From Kirkus Reviews:
From Canadian publisher de Villiers (Down the Volga, 1992, etc.): a fruity, complex story of a California winemaker--a tale much like crushed raspberries on a summer's day, with a heartbreaking, underlying silkiness and a faint hint of fresh farm butter. De Villiers tracked down master vintner Josh Jensen at the Calera winery in California after he had unexpectedly been served an incredible domestic but Burgundian pinot noir--``like rubies under fire''--at a small dinner party. De Villiers dipped his nose into the glass, inhaled slowly, and took a small sip: ``It was rich and complex, with a maddening hint of chocolate and violets. I groped for descriptives, as wine people do, without much luck.'' Hooked, utterly! Not much later, de Villiers was interviewing Jensen, the maverick winemaker who produced this pinot noir under conditions that the California wine establishment declared entirely inhospitable to his project. De Villiers tells of the winery and its workers; of the place in Burgundy where the vines of ``the heartbreak grape'' came from (it's called heartbreak ``because of its fickle nature and of its tendency to veer wildly from thin plonk to vins de garde); about the hilltop wilderness that Jensen turned into vineyards; planting the first vines; how the vines are managed with tender loving care; the importance of limestone; Jensen's stubborn desire to make the best pinot noir in America; the fight for water against the draught; the crucial, anxiety- ridden decision about the best time to pick the grapes; the business risks, fermentation; and bottling, racking, hyping, and pricing. Great wit about the poetics of sensation: not to be gulped but sipped, and for the full body let it breathe by your bed as the bouquet rises ``to the vaults in the brain where nostalgic memories are stored.'' -- Copyright ©1993, Kirkus Associates, LP. All rights reserved.
From Publishers Weekly:
Josh Jensen, the wine-besotted hero of this adventure/love story and founder of the small Calera Wine Company, set out to produce a California wine to rival the best French burgundies--an impossible quest, he was told by vintners. De Villiers ( White Tribe Dreaming ) traces Jensen's apprenticeship in the vineyards of France, his frustrating search in California for the right limestone soil and climate, his acquisition of a barely accessible mountainside in the central part of the state and his dedication to his goal, which ruined his marriage.
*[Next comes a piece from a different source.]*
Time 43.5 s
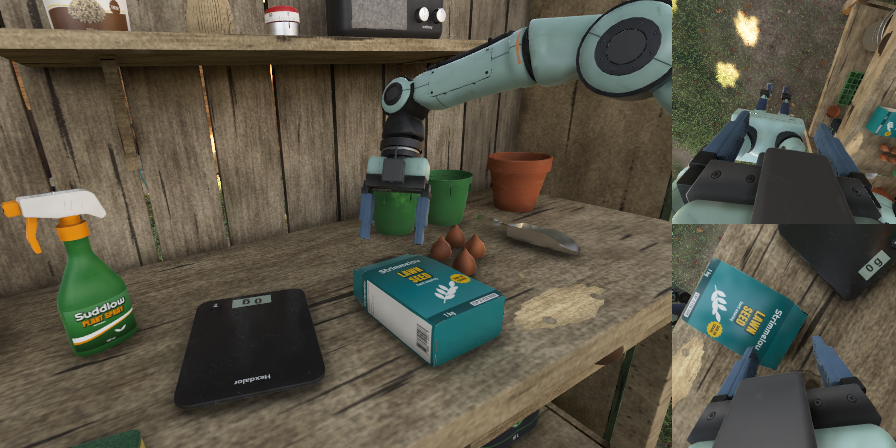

Along the way, the character of the pinot noir grape and the difficulties of its transformation into the "perfect" wine become as compelling to the reader as to Jensen and the author. Equally absorbing are the details of financing the winery, bottling, labelling, pricing and marketing the wine. This gracefully written tale will delight anyone who takes pleasure in a good burgundy. Illustrations.